“Someone did die.”

“I know. Don’t you think I know that?”

“Simbi had a gun.”

“Yes.”

“You told him to drop the gun. He didn’t.”

“That’s right.”

“Instead, he raised his hands.”

“Yes.”

“The gun was in his hand.”

“Yes.”

“You killed him.”

“Yes.”

“Was he trying to surrender?”

“Yes . . . I mean . . . I don’t know.”

Neither of us spoke for a long time. The silence was filled with the shouting in my head.

You didn’t know. You didn’t. He could have been raising his hands to surrender. Only you didn’t wait to find out. Instead, you shot him. You shot him because that was what you were taught to do. You shot him because those are the rules. A man has a gun. You tell him to drop it. He raises the gun, you don’t take that chance. You shoot him. Period. There’s no room for argument here. No discussion. You shoot first and ask questions later, because if you stop to ask questions first, you could be killed. Others—civilians, the people you’re paid to serve and protect—they could be killed, too. So you discharged your weapon. A righteous shoot. A textbook shoot. Everyone agreed. Everyone that mattered, anyway. But everyone wasn’t there, were they? You were there. And you don’t know. He could have been giving up. It only would have taken a second to find out for sure. Except you didn’t have a second. A second’s too long. A second is an eternity. It’s the difference between life and death. That’s how you were trained to think, and you were trained well. All sevens all the time. If only he had dropped the gun. You gave him a chance to drop the gun. No, not a chance. A choice. It’s stupid to give them a chance. They could kill you if you gave them a chance. So you say, “Drop the gun. Or die.” Simbi didn’t drop the gun. He raised his hands. And that was that. Except, what if. . . You never thought about that, did you? The great what if. You never considered the possibility. Not in all these years. The possibility that you were wrong. You only pretended to deal with it. Even when you first went to Jilly you were more interested in her intelligent eyes and athletic body than you were in dealing with the truth of that long moment in the convenience store parking lot. The truth that you might have made a mistake. An error in judgment. And when the dream went away, well, out of sight, out of mind, right? Only it wasn’t out of mind, was it? And now. . . .

“Fuck.”

I noticed for the first time that Jillian was on her phone.

“I’ll send his file right over . . . No . . . I appreciate this, Doctor. Thank you.”

She hung up the phone and wrote on a notepad printed with her name and address. After a few flourishes of pen against paper, she tore the top sheet off of the pad and gave it to me. I stared at it dumbly while she spoke to me.

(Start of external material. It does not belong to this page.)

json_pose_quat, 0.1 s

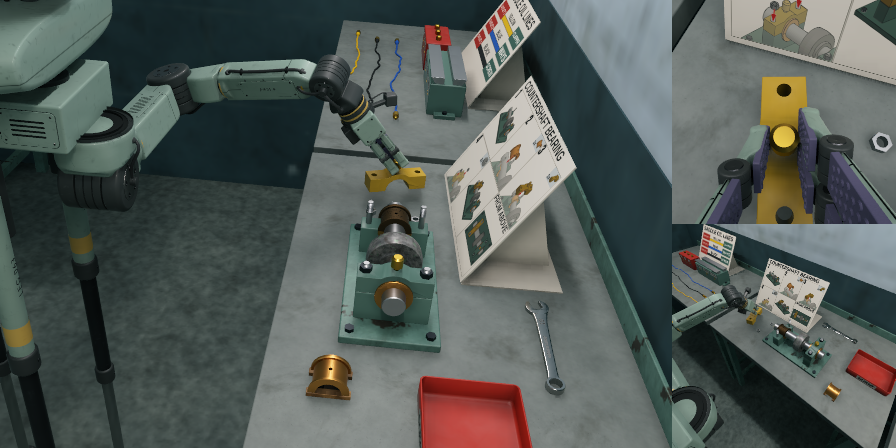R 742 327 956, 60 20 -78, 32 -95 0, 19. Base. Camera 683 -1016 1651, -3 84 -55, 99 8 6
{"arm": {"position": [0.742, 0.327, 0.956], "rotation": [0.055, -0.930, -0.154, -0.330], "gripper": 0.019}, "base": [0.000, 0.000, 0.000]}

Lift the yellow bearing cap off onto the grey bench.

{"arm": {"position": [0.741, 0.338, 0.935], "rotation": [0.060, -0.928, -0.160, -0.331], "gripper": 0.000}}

“This guy is the best. Dr. John Ridge. You have an appointment with him at 10:00 A.M. next Tuesday. I’ll arrange to send your file over.”

“Jill—”

“Promise me that you’ll keep the appointment.”

“Jill—”

“Promise me, McKenzie.”

“I did the right thing when I shot Simbi, Jill. It was the right thing to do.”

“Promise me.”

“I promise.”

A few minutes later, Jill was leading me to her door. My cell phone rang, and I paused to answer it.

“Got a pencil?” Bobby Dunston asked.

“Just a sec.” I took a pen from my pocket. “Go ‘head.”

Bobby recited Richard Nye’s current address. I wrote it down on the back of the sheet of paper that Jillian had given me.

“Thanks, Bobby,” I said.

Jill was staring at me when I deactivated the cell.

“Don’t forget,” she said. “Tuesday morning.”

“I’ve been such a prick to you, Jilly, yet twice now you’ve been there to help me. Why is that?”

“Don’t worry about it, McKenzie. You’ll be getting a bill.”

11

I took a deep breath, let half out, and began marching down a long corridor on red carpet that looked like it hadn’t been vacuumed since Bill was president. I halted at an apartment door, made sure it matched the address Bobby had given me, and took another deep breath, steeling myself, getting ready. I was nervous, but I was also happy—happy to be out and doing. I didn’t want to think about my conversation with Jillian. I didn’t want to linger over the experience at all.